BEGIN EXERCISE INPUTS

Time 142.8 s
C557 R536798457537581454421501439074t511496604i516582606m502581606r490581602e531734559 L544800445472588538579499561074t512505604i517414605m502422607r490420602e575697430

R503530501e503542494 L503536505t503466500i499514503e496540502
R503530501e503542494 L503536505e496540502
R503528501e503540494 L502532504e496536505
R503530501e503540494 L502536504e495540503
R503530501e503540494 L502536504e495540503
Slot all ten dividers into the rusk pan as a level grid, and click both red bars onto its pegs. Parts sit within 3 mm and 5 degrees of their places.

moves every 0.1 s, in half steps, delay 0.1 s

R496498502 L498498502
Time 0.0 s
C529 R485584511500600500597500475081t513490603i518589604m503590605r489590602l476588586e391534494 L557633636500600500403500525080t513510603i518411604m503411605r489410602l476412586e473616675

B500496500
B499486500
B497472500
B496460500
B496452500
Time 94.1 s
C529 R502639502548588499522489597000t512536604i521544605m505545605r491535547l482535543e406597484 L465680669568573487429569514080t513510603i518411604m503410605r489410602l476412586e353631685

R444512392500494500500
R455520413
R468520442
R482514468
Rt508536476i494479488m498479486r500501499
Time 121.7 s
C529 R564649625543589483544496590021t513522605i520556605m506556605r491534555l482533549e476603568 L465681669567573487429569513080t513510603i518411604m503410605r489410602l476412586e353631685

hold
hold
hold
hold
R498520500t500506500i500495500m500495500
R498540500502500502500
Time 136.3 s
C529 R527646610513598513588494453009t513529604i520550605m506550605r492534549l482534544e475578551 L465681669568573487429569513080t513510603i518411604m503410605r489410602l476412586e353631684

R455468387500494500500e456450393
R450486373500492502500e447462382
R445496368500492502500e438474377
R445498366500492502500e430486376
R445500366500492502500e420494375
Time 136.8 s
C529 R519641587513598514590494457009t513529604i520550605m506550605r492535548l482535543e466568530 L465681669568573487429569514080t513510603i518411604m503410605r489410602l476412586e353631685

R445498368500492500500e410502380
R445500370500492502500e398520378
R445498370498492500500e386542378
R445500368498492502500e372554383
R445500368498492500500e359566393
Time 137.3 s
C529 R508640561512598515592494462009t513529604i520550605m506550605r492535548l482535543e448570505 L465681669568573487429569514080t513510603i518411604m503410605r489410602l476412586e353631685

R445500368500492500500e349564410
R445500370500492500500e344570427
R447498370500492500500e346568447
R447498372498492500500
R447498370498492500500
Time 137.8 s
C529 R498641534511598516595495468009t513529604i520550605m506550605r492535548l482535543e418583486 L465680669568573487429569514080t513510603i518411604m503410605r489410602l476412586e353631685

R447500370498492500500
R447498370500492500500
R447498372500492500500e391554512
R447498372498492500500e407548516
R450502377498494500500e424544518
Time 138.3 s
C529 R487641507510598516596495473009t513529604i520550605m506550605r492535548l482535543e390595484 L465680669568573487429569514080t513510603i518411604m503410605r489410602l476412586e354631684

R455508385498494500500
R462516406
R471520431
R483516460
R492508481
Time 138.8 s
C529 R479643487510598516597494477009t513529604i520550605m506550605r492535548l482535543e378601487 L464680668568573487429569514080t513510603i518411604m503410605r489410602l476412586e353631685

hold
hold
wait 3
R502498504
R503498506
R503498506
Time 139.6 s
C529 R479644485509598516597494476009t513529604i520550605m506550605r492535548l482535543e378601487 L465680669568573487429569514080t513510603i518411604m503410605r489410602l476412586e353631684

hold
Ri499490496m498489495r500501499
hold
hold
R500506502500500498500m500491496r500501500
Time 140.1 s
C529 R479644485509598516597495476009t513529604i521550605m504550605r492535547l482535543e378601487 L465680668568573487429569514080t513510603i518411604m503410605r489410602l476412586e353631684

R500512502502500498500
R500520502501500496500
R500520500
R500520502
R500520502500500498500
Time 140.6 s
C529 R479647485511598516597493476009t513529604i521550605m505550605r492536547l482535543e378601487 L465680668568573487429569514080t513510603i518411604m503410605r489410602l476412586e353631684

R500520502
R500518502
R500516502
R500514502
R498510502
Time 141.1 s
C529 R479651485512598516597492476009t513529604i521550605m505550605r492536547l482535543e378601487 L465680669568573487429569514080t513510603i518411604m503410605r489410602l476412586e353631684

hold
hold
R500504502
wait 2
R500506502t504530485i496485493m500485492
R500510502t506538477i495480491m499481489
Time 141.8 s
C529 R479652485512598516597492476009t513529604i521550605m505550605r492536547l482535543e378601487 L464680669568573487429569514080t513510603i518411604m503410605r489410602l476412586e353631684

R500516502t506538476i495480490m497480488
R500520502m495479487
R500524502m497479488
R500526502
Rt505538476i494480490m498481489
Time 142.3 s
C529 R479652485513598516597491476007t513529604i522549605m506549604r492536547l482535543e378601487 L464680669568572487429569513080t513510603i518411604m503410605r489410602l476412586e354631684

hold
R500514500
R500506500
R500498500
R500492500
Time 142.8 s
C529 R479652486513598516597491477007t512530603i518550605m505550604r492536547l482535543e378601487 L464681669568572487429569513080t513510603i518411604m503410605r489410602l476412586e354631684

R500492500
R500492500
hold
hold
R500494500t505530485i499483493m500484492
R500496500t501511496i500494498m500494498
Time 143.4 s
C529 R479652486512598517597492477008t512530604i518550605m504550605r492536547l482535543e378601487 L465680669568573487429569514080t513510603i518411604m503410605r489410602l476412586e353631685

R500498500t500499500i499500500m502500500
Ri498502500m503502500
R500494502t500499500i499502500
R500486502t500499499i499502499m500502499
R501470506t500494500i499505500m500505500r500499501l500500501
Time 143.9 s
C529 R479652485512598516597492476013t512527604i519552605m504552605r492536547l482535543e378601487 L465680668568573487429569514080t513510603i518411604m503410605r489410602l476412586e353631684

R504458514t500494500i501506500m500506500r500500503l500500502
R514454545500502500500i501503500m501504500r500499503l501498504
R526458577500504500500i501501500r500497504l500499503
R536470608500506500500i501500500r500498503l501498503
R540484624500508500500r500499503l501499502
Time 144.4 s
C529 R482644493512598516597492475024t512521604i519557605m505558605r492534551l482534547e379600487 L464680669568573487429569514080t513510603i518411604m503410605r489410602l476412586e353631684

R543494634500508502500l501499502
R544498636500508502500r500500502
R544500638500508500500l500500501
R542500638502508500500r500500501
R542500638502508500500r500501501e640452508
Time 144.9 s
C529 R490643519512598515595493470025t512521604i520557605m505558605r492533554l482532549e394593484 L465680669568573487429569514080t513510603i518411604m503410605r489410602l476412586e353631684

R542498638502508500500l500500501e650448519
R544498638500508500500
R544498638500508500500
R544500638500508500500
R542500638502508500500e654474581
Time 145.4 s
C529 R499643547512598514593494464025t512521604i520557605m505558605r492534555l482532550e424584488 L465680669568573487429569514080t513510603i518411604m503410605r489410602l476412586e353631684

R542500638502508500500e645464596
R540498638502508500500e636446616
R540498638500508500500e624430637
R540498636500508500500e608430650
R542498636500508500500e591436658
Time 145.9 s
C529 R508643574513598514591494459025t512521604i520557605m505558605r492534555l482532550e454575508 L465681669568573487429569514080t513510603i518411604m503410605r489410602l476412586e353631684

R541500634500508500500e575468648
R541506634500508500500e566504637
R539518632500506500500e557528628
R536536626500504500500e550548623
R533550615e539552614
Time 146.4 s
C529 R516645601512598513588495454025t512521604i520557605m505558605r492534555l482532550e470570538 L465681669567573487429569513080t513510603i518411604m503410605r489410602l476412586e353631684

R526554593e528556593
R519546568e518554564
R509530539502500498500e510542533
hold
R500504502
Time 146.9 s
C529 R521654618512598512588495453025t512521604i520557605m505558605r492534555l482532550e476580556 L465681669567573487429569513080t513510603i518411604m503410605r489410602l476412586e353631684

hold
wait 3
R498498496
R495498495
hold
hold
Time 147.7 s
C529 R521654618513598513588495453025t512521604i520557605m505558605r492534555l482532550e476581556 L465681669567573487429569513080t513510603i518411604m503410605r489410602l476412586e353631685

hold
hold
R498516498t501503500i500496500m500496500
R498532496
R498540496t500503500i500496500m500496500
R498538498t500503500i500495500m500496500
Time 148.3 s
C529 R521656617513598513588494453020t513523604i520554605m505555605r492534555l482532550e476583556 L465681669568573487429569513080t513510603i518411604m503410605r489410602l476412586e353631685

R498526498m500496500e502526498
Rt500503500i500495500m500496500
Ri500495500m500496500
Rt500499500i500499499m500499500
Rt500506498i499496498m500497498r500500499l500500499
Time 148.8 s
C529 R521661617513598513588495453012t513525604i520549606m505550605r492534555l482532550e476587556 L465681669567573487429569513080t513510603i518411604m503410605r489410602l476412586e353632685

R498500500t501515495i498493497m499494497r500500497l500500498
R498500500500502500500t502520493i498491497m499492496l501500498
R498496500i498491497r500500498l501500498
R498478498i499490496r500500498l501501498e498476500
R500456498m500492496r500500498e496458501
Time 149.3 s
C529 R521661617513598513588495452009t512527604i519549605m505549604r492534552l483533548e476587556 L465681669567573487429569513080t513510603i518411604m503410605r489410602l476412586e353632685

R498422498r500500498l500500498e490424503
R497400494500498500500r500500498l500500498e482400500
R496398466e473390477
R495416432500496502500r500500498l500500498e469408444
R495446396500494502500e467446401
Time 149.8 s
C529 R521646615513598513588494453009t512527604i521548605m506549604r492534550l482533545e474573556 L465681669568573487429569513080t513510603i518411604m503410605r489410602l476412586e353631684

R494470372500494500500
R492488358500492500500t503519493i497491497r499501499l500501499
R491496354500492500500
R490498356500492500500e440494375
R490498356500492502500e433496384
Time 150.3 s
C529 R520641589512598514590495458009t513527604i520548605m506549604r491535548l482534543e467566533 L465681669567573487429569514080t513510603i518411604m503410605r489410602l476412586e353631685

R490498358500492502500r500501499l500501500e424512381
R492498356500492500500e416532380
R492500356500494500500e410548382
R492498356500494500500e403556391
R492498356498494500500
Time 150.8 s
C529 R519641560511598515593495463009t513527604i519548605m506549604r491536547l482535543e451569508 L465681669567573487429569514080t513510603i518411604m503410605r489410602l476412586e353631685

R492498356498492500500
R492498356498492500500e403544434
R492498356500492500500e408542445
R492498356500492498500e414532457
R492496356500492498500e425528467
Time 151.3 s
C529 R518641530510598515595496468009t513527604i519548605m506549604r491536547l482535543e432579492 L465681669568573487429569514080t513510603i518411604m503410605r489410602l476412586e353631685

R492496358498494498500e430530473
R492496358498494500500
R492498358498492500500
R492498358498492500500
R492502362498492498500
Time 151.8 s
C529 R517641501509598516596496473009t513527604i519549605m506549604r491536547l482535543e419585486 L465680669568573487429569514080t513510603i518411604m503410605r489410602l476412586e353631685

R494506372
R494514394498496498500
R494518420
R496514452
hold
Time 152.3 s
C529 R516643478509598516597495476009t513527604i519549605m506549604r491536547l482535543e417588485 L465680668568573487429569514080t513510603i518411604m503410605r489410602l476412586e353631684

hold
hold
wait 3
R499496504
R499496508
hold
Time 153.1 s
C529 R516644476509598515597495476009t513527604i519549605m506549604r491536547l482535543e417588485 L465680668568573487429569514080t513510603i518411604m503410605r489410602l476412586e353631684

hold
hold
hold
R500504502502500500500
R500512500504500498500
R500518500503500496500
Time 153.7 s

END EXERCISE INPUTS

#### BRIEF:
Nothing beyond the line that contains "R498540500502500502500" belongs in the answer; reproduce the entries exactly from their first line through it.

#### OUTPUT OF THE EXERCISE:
Time 142.8 s
C557 R536798457537581454421501439074t511496604i516582606m502581606r490581602e531734559 L544800445472588538579499561074t512505604i517414605m502422607r490420602e575697430

R503530501e503542494 L503536505t503466500i499514503e496540502
R503530501e503542494 L503536505e496540502
R503528501e503540494 L502532504e496536505
R503530501e503540494 L502536504e495540503
R503530501e503540494 L502536504e495540503
Slot all ten dividers into the rusk pan as a level grid, and click both red bars onto its pegs. Parts sit within 3 mm and 5 degrees of their places.

moves every 0.1 s, in half steps, delay 0.1 s

R496498502 L498498502
Time 0.0 s
C529 R485584511500600500597500475081t513490603i518589604m503590605r489590602l476588586e391534494 L557633636500600500403500525080t513510603i518411604m503411605r489410602l476412586e473616675

B500496500
B499486500
B497472500
B496460500
B496452500
Time 94.1 s
C529 R502639502548588499522489597000t512536604i521544605m505545605r491535547l482535543e406597484 L465680669568573487429569514080t513510603i518411604m503410605r489410602l476412586e353631685

R444512392500494500500
R455520413
R468520442
R482514468
Rt508536476i494479488m498479486r500501499
Time 121.7 s
C529 R564649625543589483544496590021t513522605i520556605m506556605r491534555l482533549e476603568 L465681669567573487429569513080t513510603i518411604m503410605r489410602l476412586e353631685

hold
hold
hold
hold
R498520500t500506500i500495500m500495500
R498540500502500502500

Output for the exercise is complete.